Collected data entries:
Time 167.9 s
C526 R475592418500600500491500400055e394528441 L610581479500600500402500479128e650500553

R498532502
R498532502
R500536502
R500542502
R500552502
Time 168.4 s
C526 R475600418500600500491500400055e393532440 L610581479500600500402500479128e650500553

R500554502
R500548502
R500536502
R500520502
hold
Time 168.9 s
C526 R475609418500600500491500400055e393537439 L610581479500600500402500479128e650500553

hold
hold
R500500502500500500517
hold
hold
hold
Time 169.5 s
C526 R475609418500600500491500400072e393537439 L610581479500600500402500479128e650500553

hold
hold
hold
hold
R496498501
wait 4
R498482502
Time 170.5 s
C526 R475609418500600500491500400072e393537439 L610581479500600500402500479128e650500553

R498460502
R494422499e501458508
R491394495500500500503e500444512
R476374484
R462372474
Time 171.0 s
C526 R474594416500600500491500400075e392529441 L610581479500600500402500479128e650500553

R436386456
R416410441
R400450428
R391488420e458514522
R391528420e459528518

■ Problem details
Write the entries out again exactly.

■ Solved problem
Time 167.9 s
C526 R475592418500600500491500400055e394528441 L610581479500600500402500479128e650500553

R498532502
R498532502
R500536502
R500542502
R500552502
Time 168.4 s
C526 R475600418500600500491500400055e393532440 L610581479500600500402500479128e650500553

R500554502
R500548502
R500536502
R500520502
hold
Time 168.9 s
C526 R475609418500600500491500400055e393537439 L610581479500600500402500479128e650500553

hold
hold
R500500502500500500517
hold
hold
hold
Time 169.5 s
C526 R475609418500600500491500400072e393537439 L610581479500600500402500479128e650500553

hold
hold
hold
hold
R496498501
wait 4
R498482502
Time 170.5 s
C526 R475609418500600500491500400072e393537439 L610581479500600500402500479128e650500553

R498460502
R494422499e501458508
R491394495500500500503e500444512
R476374484
R462372474
Time 171.0 s
C526 R474594416500600500491500400075e392529441 L610581479500600500402500479128e650500553

R436386456
R416410441
R400450428
R391488420e458514522
R391528420e459528518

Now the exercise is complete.